Как бы ни терзал себя Коробов, все равно ему было неведомо, что его судьба была предрешена не его ошибками, а его успехом. Вывести армию из-под ураганного удара на тыловые позиции, занять, пусть не бог весть как укрепленные, рубежи — это успех. Как и то, что весь штаб армии не разбрелся по лесам и болотам, а был здесь, под рукой у начальства. Но уж лучше бы он еще выбредал по белорусским пущам, чем оказался под карающей рукой московского начальства. И уж, конечно, невдомек ему было, что зампредсовнаркома Мехлис включил его в расстрельный список только потому, что надо было наказать хоть одного командующего армией. Неважно какого — вышел бы первым Голубев или Кузнецов — поставили бы Голубева или Кузнецова, главное, чтобы был командарм, главное, чтобы подбор был солидным — от командующего фронтом до командующего армией! Можно было бы, конечно, и начальника штаба прихватить, но, во-первых, это уже не тот уровень, а во-вторых, надо кому-то и армией потом командовать.

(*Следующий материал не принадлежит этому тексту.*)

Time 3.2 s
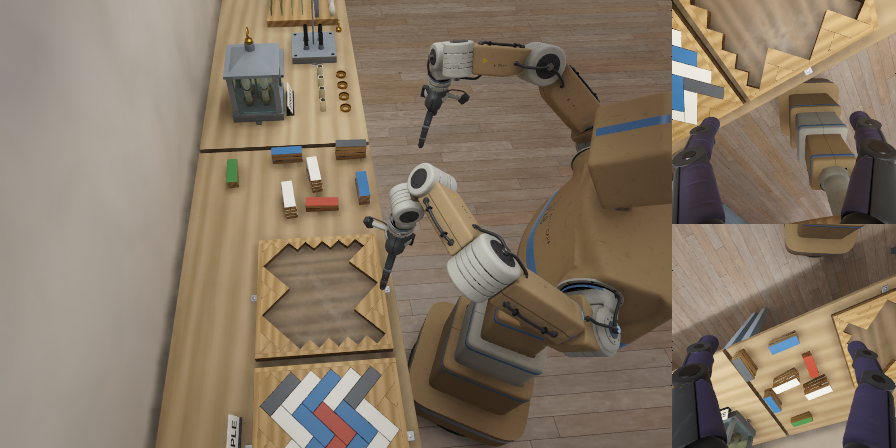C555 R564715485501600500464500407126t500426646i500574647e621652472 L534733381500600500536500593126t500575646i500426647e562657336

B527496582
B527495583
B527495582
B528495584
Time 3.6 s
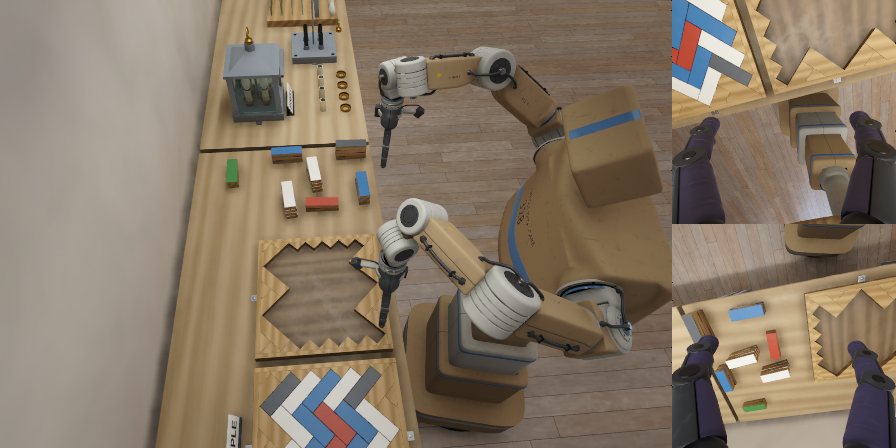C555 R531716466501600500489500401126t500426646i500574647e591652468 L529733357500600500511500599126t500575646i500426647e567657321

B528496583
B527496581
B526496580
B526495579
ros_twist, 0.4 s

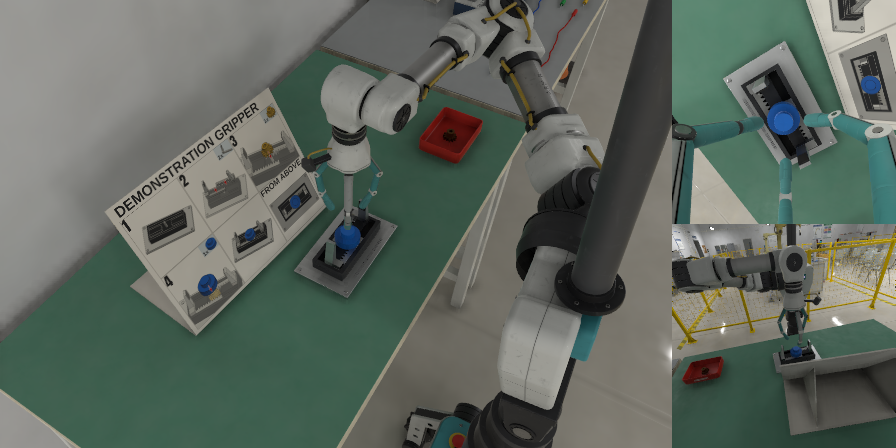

Поначалу Павлов спасал себя, топя всех остальных, в том числе и Коробова.
На вопрос следователя о причинах поражения войск Западного фронта Павлов перевел стрелку на командующего 4-й армией:
— На их участке — Коробова и Сандалова — совершила прорыв аж до самого Рогачева основная мехгруппа противника и в таких быстрых темпах только потому, что командование не выполнило моих приказов о заблаговременном выводе частей из Бреста.
Коробов, глядя в заплывшие от ударов глаза Павлова, твердо ответил:
— Приказ о выводе частей из Бреста никем не отдавался. Я лично такого приказа не видел!
Павлов отвел глаза в сторону, но стоял на своем:
— В июне месяце по моему приказу был направлен командир 28-го стрелкового корпуса Попов с заданием к 15 июня все войска вывести из Бреста в лагеря.
Коробов только развел руками:
— Я об этом не знал! — И добавил с горькой иронией: — Значит, Попова надо привлекать к уголовной ответственности за то, что он не выполнил приказа командующего.
Никто Попова под суд не отдал, ибо даже такому судилищу было понятно, что приказы подчиненным через голову их непосредственного начальства не отдаются. Да и само это заявление, по счастью, никто всерьез не принял.
Генерал Павлов лучше, чем кто бы то ни было, понимал маловиновность Коробова. Поняв, что его собственная песенка спета, он попытался сделать напоследок доброе дело: спасти Коробова. В своем последнем слове он сказал: «Удара трех механизированных дивизий Коробов выдержать не мог, так как у него не было реальных сил противостоять натиску вчетверо превосходящего противника, да еще на таком растянутом фронте». Но и это заявление судьи пропустили мимо ушей.